Seven new drugs launched this year are projected to achieve more than $1 billion in sales by 2023, according to a new report published by Clarivate Analytics, which owns BioWorld. Abbvie Inc.'s rheumatoid arthritis candidate, upadacitinib, and Novartis AG's Avexis-sourced gene therapy, Zolgensma (onasemnogene abeparvovec), for spinal muscular atrophy (SMA) could lead the way, raking in $2 billion each, while Fibrogen Inc.'s anemia medicine, roxadustat, isn't far behind with anticipated sales of $1.97 billion in 2023. The list, backed by analysis of data from Cortellis, is dominated by immune-related and genetic disorders. Its composition indicates a shift toward targeting niche patient populations bolstered by strong collaborations with big and specialty pharma companies, Clarivate said.
Shares of Dermira Inc. (NASDAQ:DERM) climbed 82.2 percent to $12.61 on Monday after new data from a midstage study of its anti-IL-13 candidate, lebrikizumab (lebri), in atopic dermatitis (AD) showed a monthly dose of the drug performing roughly in line with Regeneron Pharmaceuticals Inc.'s blockbuster, Dupixent (dupilumab), which is dosed every other week. Though no head-to-head test with Dupixent was included in Dermira's phase IIb study, three different doses of lebri outperformed a placebo on a standard measure of eczema severity, showing efficacy that analysts said nearly matched Regeneron's drug.

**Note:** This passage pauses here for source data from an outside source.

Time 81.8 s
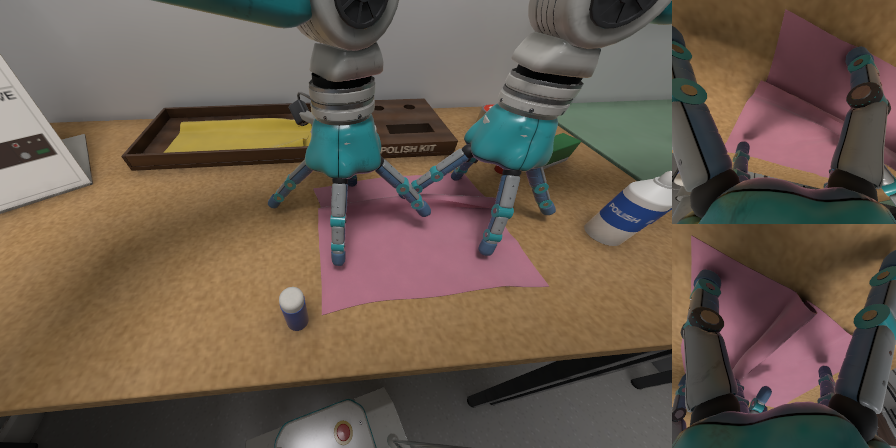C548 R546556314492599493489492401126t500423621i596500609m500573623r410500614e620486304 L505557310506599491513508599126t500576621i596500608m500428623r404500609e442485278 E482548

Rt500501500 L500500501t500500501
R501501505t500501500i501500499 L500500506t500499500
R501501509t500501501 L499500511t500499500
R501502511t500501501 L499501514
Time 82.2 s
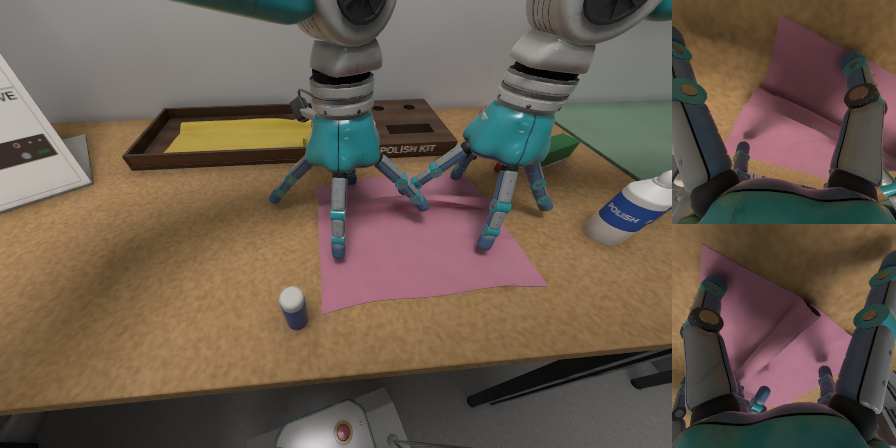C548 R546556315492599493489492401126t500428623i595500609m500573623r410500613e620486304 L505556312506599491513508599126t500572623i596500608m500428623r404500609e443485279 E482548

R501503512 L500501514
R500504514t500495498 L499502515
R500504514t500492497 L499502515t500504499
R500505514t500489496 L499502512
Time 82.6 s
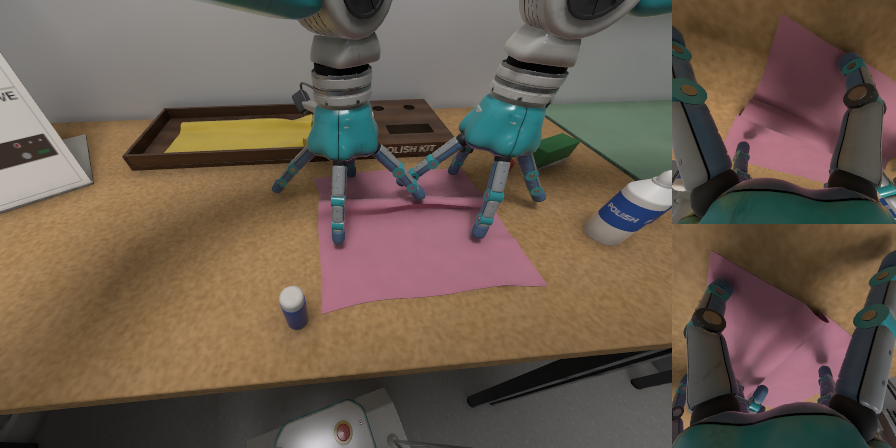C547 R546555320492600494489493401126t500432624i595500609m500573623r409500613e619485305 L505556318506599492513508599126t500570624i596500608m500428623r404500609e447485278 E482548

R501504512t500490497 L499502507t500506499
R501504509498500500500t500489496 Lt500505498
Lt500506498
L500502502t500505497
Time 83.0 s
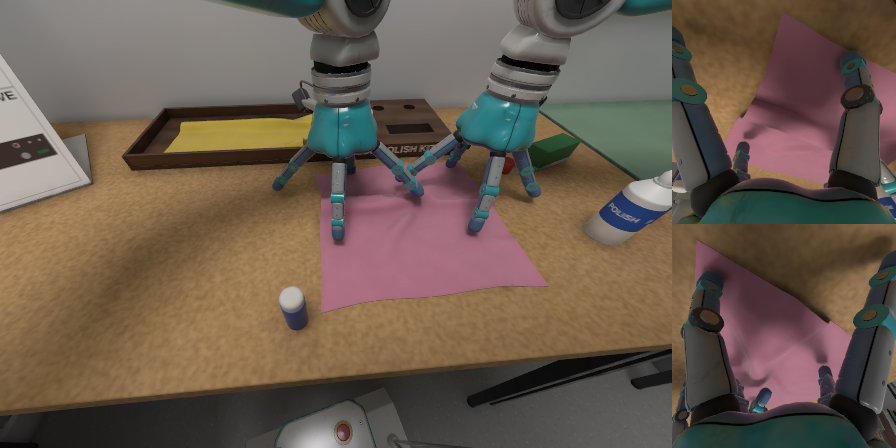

Redpin Therapeutics Inc., a New York-based preclinical gene therapy startup leveraging a chemogenetics approach to hard-to-treat CNS diseases, has highlighted a new paper in Science detailing the ion channel-based platform behind its nascent pipeline. The approach, the rights to which Redpin exclusively licensed from the Howard Hughes Medical Institute (HHMI), enables targeted cell activation or inhibition that can be controlled by low doses of the anti-smoking drug Chantix (varenicline), it said.
Emboldened by lessons learned from an earlier endpoint-missing study, Biohaven Pharmaceutical Holding Co. Ltd. is reprising its investigation of troriluzole in the rare neurodegenerative disorder spinocerebellar ataxia (SCA) with a new phase III study that recently enrolled its first patient. The study features a higher dose, an extended treatment period and an FDA-blessed modified functional rating scale as a registrational endpoint. It's informed by an encouraging readout from a long-term extension study and a still-unmet need among thousands of patients with the debilitating genetic disorder.
A little less than a year after launching Rhopressa (netarsudil), its first drug for lowering intraocular pressure (IOP) in patients with open-angle glaucoma or ocular hypertension, Aerie Pharmaceuticals Inc. has won FDA approval for Rocklatan, a once-daily eye drop that adds the widely prescribed prostaglandin analogue (PGA) latanoprost to the mix.
Akebia Therapeutics Inc. said two pivotal Japanese studies of its anemia drug, vadadustat, each with active controls, met their primary endpoints by helping people with chronic kidney disease (CKD) achieve mean hemoglobin levels noninferior to Aranesp (darbepoetin alfa). The results will support Akebia's commercial partner, Mitsubishi Tanabe Pharma Corp. (MTPC), in readying a new drug application seeking Japanese regulatory approval this year.
Turnaround bets placed by Axovant Sciences Ltd. on early stage gene therapies in the wake of its failed bid to tackle Alzheimer's disease (AD) showed hints of paying off, boosting company shares (NASDAQ:AXGT) by 14.2 percent to $1.69 on Monday. Positive interim results from two patients in a phase II study of AXO-Lenti-PD in Parkinson's disease (PD) and initial data on its Tay-Sachs disease candidate, AXO-AAV-GM2, put both programs on track for further development.
Formation Biologics Inc., a company more commonly called Forbius that's developing biologics for fibrosis and cancer, has dosed the first patient in a phase IIa study designed to evaluate its EGFR-targeting antibody-drug conjugate, AVID-100, in patients with EGFR-overexpressing squamous cell carcinoma of the head and neck (SCCHN).
Top-line data from three pivotal studies of Allergan plc's NMDA receptor modulator, rapastinel, in major depressive disorder (MDD) found adjunctive therapy with the candidate no better than a placebo in improving symptoms of the condition. An interim analysis of a fourth trial, in preventing relapses, appeared unlikely to meet its endpoints, either, the company said.